Del Pelourinho e altre storie

Brasile 2014-2015, LETTERATURA, MUSICA, VIAGGI

Nel primo capitolo di questo racconto del mio viaggio in Brasile vi dicevo che il 20 di novembre il Paese celebra il giorno della coscienza nera. A Salvador de Bahia ho approfondito il perchè.

La statua di Zumbi dos Palmares al Pelourinho
La statua di Zumbi dos Palmares al Pelourinho

Francisco ha 23 anni quando dice no. Dice no al Governatore della Capitaneria di Pernambuco e dice no al leader del Quilombo di Palmares dove vive. Se gli altri neri non possono essere uomini liberi, non ha senso che la popolazione di Palmares accetti la pace. Francisco era nato libero a Palmares, ma era stato ridotto in schiavitù e affidato a un missionario. Aveva imparato il Portoghese e il Latino, ma era fuggito ad appena 15 anni. Per lui, sottomettersi all’autorità della corona del Portogallo equivaleva a tornare schiavo.
Siamo nel 1678 e nasce la leggenda di Zumbi dos Palmares, che passerà alla storia del Brasile come O lider negro de todas a raças.
Il Quilombo (comunità di ex schiavi fuggiti dalle fazendas) era nato come Mocambo (piccola comunità che vive in capanne) da quasi un secolo. Il predecessore di Zumbi (Ganga Zumba) lo aveva fatto diventare talmente grande e importante da ospitare 30.000 persone. Nei documenti ufficiali viene spesso nominato come Regno o anche Repubblica. Dopo che Zumbi avrà rifiutato la pace, non durerà altri 20 anni.
Nel frattempo nella zona delle piantagioni (tra gli Stati odierni di Alagoas, Bahia e Pernambuco) era nata la figura del Bandeirante, l’avventuriero e cercatore d’oro che si occupava di eliminare i ribelli. Nel 1694 Domingos Jorge Velho arrivò da San Paolo per organizzare l’invasione di Palmares. La comunità venne devastata e Zumbi, ferito, fu costretto alla fuga. Si rifugio nella cosiddetta Foresta dei Fratelli, dove il Capitano Furtado da Mendonça lo catturò, assieme ad altri guerrieri. Venne messo a morte il 20 novembre 1965. I portoghesi si accanirono sul suo cadavere: il Governatore del Pernambuco Caetano de Melo ordinò che venissero tagliati la testa e il pene. Inserito il pene nella bocca, la testa di Zumbi venne esposta nella Praça do Carmo di Recife.
Il Governatore scrisse al Re del Portogallo: “Ho chiesto che fosse esposta la sua testa nel posto più in vista per impaurire i neri, che per superstizione ritengono Zumbi immortale“.
Il Governatore non se ne rendeva conto, ma stava davvero rendendo Zumbi immortale.

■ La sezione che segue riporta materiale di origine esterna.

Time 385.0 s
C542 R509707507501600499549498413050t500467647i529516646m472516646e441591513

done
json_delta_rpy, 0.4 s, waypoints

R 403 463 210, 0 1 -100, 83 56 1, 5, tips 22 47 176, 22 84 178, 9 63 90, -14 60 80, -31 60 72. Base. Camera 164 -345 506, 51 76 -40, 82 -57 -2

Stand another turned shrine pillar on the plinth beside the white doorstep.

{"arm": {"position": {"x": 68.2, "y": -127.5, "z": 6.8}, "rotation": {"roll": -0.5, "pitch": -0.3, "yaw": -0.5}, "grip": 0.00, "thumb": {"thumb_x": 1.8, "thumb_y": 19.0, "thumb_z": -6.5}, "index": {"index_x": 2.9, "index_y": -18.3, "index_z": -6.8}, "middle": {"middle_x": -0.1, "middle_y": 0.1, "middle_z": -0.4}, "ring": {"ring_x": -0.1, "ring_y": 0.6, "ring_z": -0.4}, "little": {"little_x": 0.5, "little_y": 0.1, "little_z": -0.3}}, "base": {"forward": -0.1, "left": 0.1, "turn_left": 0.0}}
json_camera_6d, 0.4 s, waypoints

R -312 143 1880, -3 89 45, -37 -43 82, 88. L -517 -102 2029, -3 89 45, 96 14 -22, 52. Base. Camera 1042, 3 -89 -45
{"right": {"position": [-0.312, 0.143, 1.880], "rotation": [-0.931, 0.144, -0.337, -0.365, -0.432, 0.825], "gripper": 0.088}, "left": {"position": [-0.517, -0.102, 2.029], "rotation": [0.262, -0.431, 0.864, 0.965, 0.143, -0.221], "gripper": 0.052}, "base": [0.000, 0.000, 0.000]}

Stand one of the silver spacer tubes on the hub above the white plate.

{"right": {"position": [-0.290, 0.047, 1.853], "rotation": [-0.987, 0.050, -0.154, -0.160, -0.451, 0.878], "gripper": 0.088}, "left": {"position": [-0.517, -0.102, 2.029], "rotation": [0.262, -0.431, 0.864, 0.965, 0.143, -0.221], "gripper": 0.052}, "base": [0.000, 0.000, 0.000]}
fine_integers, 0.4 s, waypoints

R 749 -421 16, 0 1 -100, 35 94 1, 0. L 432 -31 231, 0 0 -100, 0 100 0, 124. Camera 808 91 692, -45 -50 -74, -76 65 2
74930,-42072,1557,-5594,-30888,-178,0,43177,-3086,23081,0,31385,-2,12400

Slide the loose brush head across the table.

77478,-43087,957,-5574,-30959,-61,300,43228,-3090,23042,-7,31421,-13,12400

SEMPRE SULLO SCHIAVISMO da questo sito

La casa di Jorge Amado al Pelourinho
La casa di Jorge Amado al Pelourinho

La statua di un fiero Zumbi si staglia in mezzo alla zona più frequentata del Pelourinho (letteralmente è la colonna di legno o pietra a cui erano legati gli schiavi per essere fustigati), il centro storico di Salvador de Bahia e unica attrattiva turistica (assieme alle spiagge) di questa grande città. Per arrivarci è necessario raggiungere il cosiddetto Mercado Modelo (una sorta di centro commerciale ricavato dai locali della ex dogana) e salire con l’Elevador Lacerda, un ascensore nato addirittura nel 1800, quando era azionato da un sistema idraulico. Dal 1928 funziona a elettricità ed è un monumento già di suo, presentandosi ancora nello stile Rococo che le varie opere di ammodernamento non hanno modificato.
Poco lontano si trova la casa nella quale visse a partire dal 1927 Jorge Amado, senza ombra di dubbio il più celebre scrittore brasiliano. La casa è oggi sede della fondazione intitolata al letterato, scomparso nel 2001 a quasi 90 anni di età.
Amado diceva: “Nei miei libri il Brasile rivive. Sono libri fondamentalmente brasiliani e per questo piacciono a tutti”.
Nel 1958 Amado pubblicò Gabriella garofano e cannella (in Italia tradotto solo nel 2005; divenne anche film, diretto da Bruno Barreto, nel 1983) con Marcello Mastroianni e Sonia Braga) e la protagonista arriva a Ilheus, città costiera dello Stato di Bahia a sud di Salvador, assieme a un gruppo di disperati fuggiti dal Sertao, l’arido altopiano che si trova proprio in quello che oggi è lo Stato di Alagoas. Gabriella è mulatta. E’ anche una donna bellissima e sensuale, ma molto semplice. I suoi unici talenti sono fare l’amore (“Era dolce fare l’amore con un uomo, ma non con un vecchio per avere una casa, abiti e scarpe”) e cucinare. Il garofano rappresenta “il suo profumo”, la cannella “il colore della sua pelle”.
Amado descrive il Brasile del 1925, quello che strizzava l’occhio al benessere e alla modernità, ma fa i conti anche con i Colonnelli che avevano vinto la Guerra del Cacao e non si rassegnano a mollare il potere. Il Brasile che pensa alla modernità è interpretato dal giovane Mondinho Falcao, il Brasile che non vuole cambiare è raffigurato da Ramiro Bastos.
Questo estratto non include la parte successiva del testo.